Nepal | April 20, 2019

Chinese nationals held with 3.3 kg gold concealed in rectum

Himalayan News Service

Kathmandu, April 12

Gold smugglers seem undeterred by frequent seizure of undeclared precious yellow metal at Tribhuvan International Airport.

Despite police action, racketeers continue attempts to pass gold through the only international airport of the country. TIA police, in association with Customs Office, arrested three Chinese nationals with 3.3 kilograms of gold, concealed in rectum yesterday.

The smuggling suspects — Mad Yinhua, Ma Fuming and Zhang Zhiyang — arrived here from Kunming on a China Eastern Airlines flight. The gold is worth around Rs 14.5 million as per today’s bullion market.

Superintendent of Police Krishna Koirala said the trio were detained for investigation as they were spotted behaving suspiciously and were walking in a peculiar way during a security scanning at the arrival gate. “The Chinese nationals were quizzed, but they pleaded innocence until the X-ray machine confirmed metal in their body. Police took the help of medical persons to remove the contraband from rectal cavities of those arrested,” he said.

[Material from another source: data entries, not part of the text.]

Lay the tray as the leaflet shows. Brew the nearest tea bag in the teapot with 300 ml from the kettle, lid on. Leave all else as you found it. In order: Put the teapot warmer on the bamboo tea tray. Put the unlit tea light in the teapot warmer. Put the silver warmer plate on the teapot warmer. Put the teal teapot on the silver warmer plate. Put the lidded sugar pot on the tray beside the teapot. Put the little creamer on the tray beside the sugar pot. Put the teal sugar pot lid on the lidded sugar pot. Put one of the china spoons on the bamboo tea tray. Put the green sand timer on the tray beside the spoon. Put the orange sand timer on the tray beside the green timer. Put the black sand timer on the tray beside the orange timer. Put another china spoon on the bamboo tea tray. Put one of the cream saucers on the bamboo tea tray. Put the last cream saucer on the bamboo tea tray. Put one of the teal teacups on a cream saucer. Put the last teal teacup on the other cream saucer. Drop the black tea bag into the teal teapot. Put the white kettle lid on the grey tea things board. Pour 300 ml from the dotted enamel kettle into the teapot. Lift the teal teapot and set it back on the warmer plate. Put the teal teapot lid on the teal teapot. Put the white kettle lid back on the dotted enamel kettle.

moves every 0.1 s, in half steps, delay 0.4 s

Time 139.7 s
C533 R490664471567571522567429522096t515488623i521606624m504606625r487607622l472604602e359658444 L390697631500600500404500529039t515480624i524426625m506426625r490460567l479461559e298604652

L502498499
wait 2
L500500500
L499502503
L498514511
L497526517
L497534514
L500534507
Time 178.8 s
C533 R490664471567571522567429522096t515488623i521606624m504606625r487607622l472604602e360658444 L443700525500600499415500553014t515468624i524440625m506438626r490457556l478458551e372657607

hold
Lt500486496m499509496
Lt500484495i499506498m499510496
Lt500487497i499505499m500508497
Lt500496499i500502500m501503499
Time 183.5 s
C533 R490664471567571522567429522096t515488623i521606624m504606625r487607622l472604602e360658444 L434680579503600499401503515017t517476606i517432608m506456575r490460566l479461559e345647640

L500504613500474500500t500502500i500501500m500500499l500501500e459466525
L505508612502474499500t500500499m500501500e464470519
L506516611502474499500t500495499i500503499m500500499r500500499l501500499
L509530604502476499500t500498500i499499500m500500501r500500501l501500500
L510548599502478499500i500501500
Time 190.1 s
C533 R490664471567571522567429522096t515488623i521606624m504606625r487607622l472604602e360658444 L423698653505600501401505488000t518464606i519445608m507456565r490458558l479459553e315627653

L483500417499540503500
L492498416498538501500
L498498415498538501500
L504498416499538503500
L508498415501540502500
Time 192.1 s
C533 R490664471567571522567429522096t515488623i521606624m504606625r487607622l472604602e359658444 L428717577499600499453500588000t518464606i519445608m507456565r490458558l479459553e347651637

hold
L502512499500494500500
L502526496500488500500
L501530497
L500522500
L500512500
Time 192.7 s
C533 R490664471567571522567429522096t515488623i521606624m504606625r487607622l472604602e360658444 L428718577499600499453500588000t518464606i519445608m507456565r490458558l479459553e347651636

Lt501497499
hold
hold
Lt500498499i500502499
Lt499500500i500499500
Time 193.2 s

On April 4, police had arrested four Indian nationals with around 5.8 kilograms of gold being smuggled into Nepal via TIA from Bangkok, by evading the customs. A Chinese citizen was held with 139 grams of gold on March 31.

Police said racketeers were changing their modus operandi for gold smuggling through TIA. Concealing gold in rectum, battery boxes, laptops, baggage and inner soles of shoes are some of the ways adopted by smugglers. Smugglers also mould gold into jewellery and wear it to outsmart security and customs officials.

Statistics provided by the Ministry of Home Affairs show that 114 kilograms of undeclared gold was seized from parts of the country, including TIA, until February last year. As many as 128 persons were arrested in connection with the smuggling of the contraband in the period. Most of the smuggled gold enters Nepal from Gulf countries and Thailand through TIA, and Tatopani and Rasuwagadi-Kerung points via Tibet of China by evading customs. The government imposes a customs duty of Rs 5,200 per 10 grams of gold while selling it to authorised jewellers and dealers through the official channel of commercial banks.

Earlier, the MoHA claimed that cases of gold smuggling had gone down after the special probe panel formed to investigate the 2 March 2018 murder of Sanam Shakya and disappearance of 33 kilograms of smuggled gold, filed charge-sheet against 75 persons. Of them, 46 were arrested ans 34 of them are in jail.

After a brief lull, gold smugglers have again started cashing in on the poor security system of TIA to supply precious yellow metal to Nepal. Some migrant workers returning to Nepal are also being used as gold carriers.

 


A version of this article appears in print on April 13, 2019 of The Himalayan Times.